What I wanted to dwell in for just a couple of minutes, though, is Joseph’s tears.  It turns out that the Jewish people have a history of great passion.  Sure, you could say we all are passionate people in some degree, but some peoples seem to be a little less passionate than others.  I think Americans have a bit of a reputation for passion and emotion.  We certainly do our wrestling with God like the ancient Jacob called Israel.  Our passions have been running higher and higher nationally, and I don’t think that is a healthy thing, but we do recognize the need to let out our emotions, especially as we trudge through these pandemic days.  We may all have shared a bit more in tears than we would have normally.

Our emotions are an interesting thing.  Not only is this one way we reflect God and are made in God’s image – God is a very passionate being in Scripture, but our passions are also a way that God speaks to us.  They show us genuine feelings and give us a glimpse to how people honestly feel.  We are led by our hearts, and God has given us these emotions to help us take action in what’s important to us.  Take Joseph’s brothers, for instance, because Joseph felt so sincerely about them, he was able to forgive them and help them out of love.  Maybe he struggled with hate sometimes.  We can only imagine.  Love and hate are emotional cousins, but when Joseph was confronted with their need and their desire to do what was right, his love was able to chart a path forward for them all.

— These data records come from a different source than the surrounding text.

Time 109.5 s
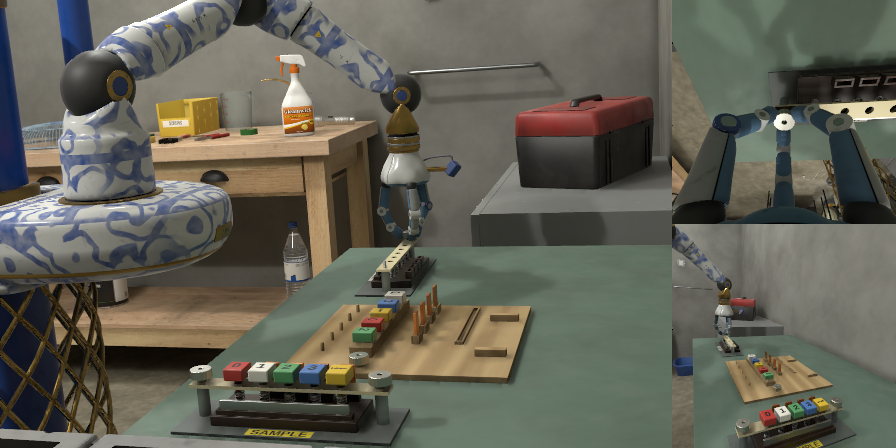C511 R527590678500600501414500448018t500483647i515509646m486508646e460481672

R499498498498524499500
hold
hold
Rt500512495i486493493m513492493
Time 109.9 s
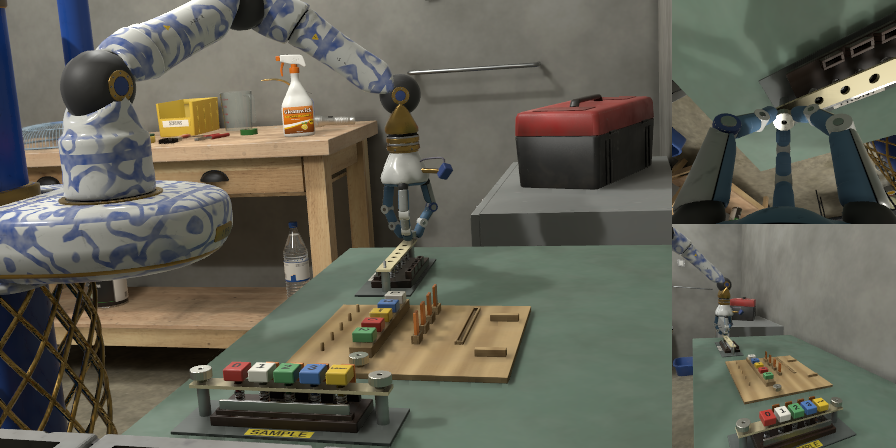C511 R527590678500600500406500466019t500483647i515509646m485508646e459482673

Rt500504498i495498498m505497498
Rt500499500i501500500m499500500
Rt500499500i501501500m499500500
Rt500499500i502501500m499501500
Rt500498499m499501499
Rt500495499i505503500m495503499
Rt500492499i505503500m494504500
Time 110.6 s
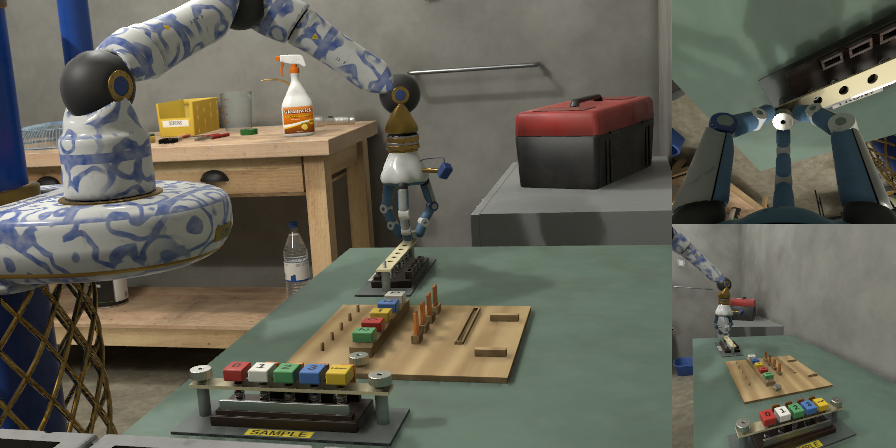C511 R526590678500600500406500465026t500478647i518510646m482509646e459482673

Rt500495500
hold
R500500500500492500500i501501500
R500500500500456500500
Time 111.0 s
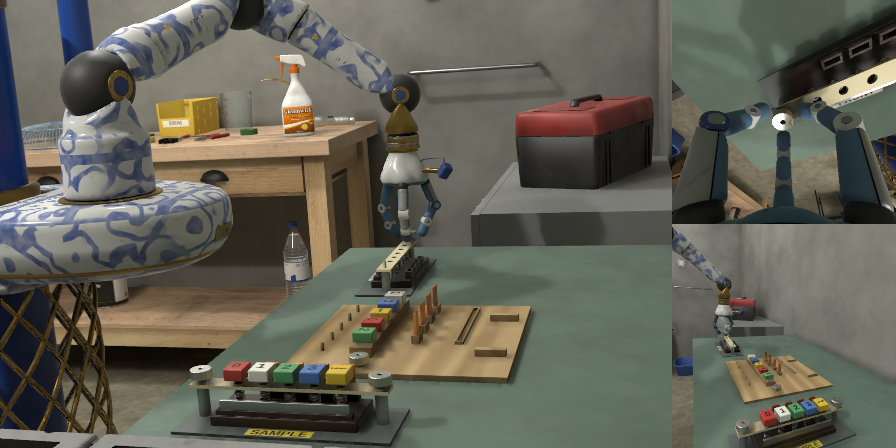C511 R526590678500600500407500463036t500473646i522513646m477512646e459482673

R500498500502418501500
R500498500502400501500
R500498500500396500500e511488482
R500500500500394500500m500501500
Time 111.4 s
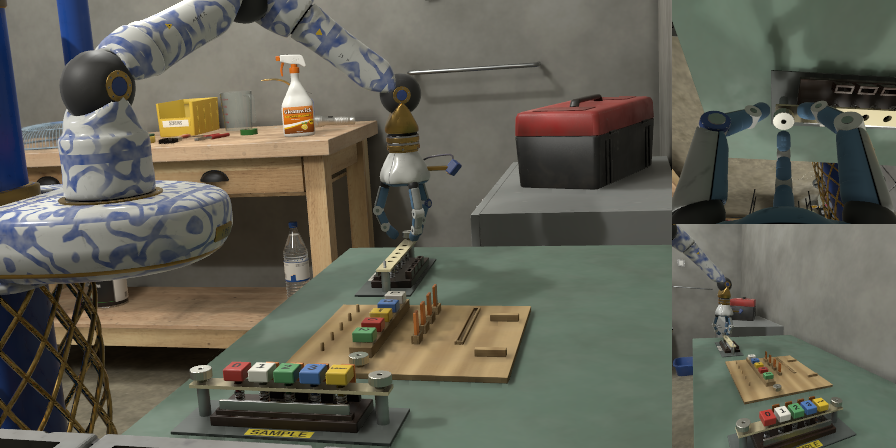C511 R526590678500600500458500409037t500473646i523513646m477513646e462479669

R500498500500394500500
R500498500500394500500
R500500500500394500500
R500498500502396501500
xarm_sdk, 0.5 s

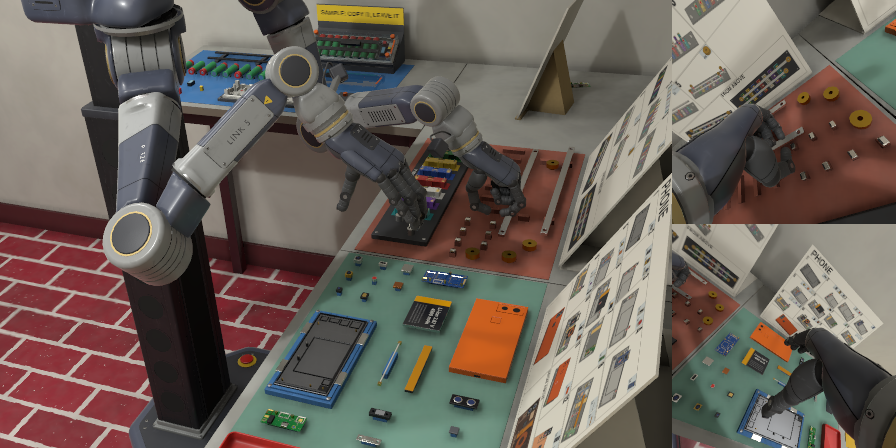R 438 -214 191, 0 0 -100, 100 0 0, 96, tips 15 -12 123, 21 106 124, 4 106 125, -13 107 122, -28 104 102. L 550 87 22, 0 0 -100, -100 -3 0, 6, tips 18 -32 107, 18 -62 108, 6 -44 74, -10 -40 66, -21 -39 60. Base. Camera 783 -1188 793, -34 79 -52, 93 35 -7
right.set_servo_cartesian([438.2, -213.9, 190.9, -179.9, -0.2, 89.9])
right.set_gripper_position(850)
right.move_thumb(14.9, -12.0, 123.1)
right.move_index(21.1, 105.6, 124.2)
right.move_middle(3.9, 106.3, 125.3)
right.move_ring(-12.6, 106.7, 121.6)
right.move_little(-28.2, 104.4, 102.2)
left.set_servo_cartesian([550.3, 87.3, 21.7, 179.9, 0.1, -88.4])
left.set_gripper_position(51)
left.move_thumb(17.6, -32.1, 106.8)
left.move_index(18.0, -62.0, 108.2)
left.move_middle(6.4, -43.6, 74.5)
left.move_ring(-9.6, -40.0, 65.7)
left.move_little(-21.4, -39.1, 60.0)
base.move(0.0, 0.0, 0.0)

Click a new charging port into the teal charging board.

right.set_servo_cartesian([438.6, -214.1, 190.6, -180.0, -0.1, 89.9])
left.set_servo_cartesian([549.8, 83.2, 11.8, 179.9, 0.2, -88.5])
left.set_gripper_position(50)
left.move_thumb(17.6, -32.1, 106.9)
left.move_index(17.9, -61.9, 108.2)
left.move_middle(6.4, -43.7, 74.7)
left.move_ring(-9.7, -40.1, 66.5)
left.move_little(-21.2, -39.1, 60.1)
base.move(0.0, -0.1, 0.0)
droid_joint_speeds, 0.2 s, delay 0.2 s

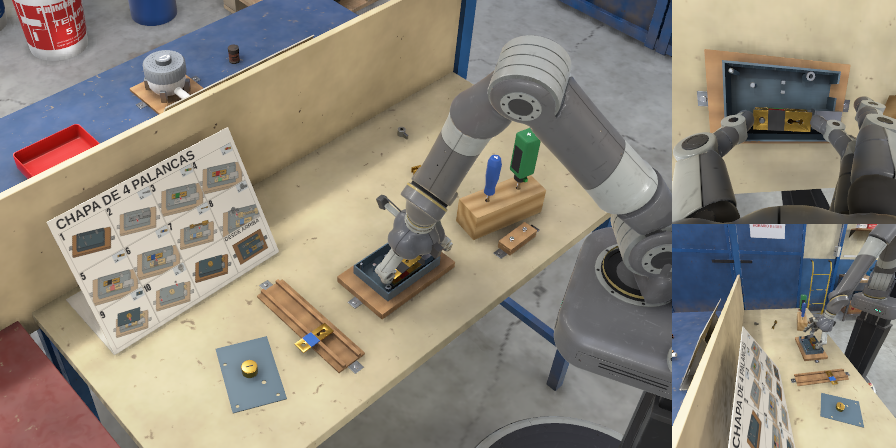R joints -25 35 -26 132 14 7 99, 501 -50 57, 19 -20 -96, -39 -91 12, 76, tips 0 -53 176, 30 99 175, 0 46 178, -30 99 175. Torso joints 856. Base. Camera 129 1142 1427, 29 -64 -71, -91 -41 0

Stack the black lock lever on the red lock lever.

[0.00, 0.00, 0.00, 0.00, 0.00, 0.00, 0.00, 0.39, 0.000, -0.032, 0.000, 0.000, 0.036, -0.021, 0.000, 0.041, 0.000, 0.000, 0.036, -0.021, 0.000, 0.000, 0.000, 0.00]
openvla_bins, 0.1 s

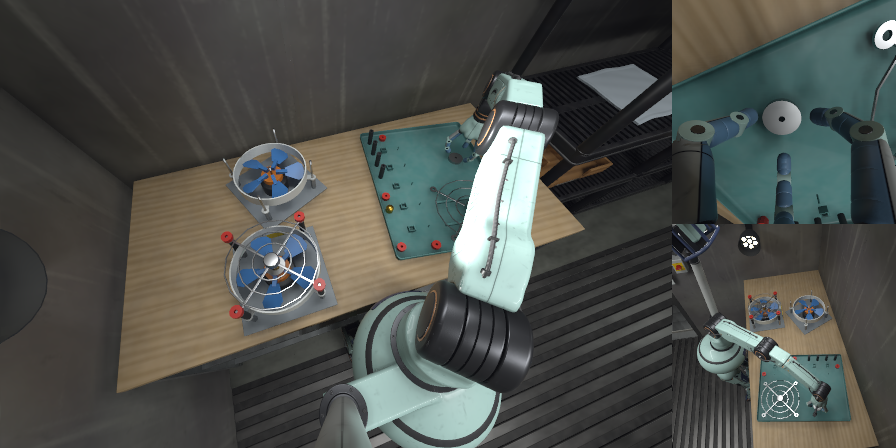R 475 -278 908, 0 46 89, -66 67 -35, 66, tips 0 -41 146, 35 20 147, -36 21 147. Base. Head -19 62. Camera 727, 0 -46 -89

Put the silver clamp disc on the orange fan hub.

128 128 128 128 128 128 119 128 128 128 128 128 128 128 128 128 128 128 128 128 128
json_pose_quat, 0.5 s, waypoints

When they still questioned and doubted and feared for Joseph, those tears were Joseph’s response to their brokenness, their hurting story.  He never played the blame game or ascribed guilt or condemned them.  He could have easily and justifiably.  Instead, he gave them his passion.

The word passion literally means suffering.  There is a history of this in religious art, but passion is when you feel so much for something that it actually hurts.  That is how we connect that to romantic feelings, but fundamentally, it is really just about suffering.  Joseph suffered tremendously, even at their hands, but his suffering became even more when he grew into COMpassion.  Compassion is literally when we suffer WITH someone esle.  Joseph saw past himself and his hurt and his need and discovered how God was working an amazing story of salvation all along.  Joseph didn’t know the plan until it fell in his lap.  Then, the beauty of God’s grace overwhelmed him, too, and he wept for joy.  He was consumed by the love of God that brought him back to life for his brothers and father and brought them all to new life in Egypt.

Today is a day of new life.  It is a day to remember and to dream.  It is a day to seek God’s help and to find God’s help.  It is a day to weep for joy and for our sorrow.  Real life is here for us, and God is in the middle of it all, working all things for good for those who love God.  To God be the glory.  Amen.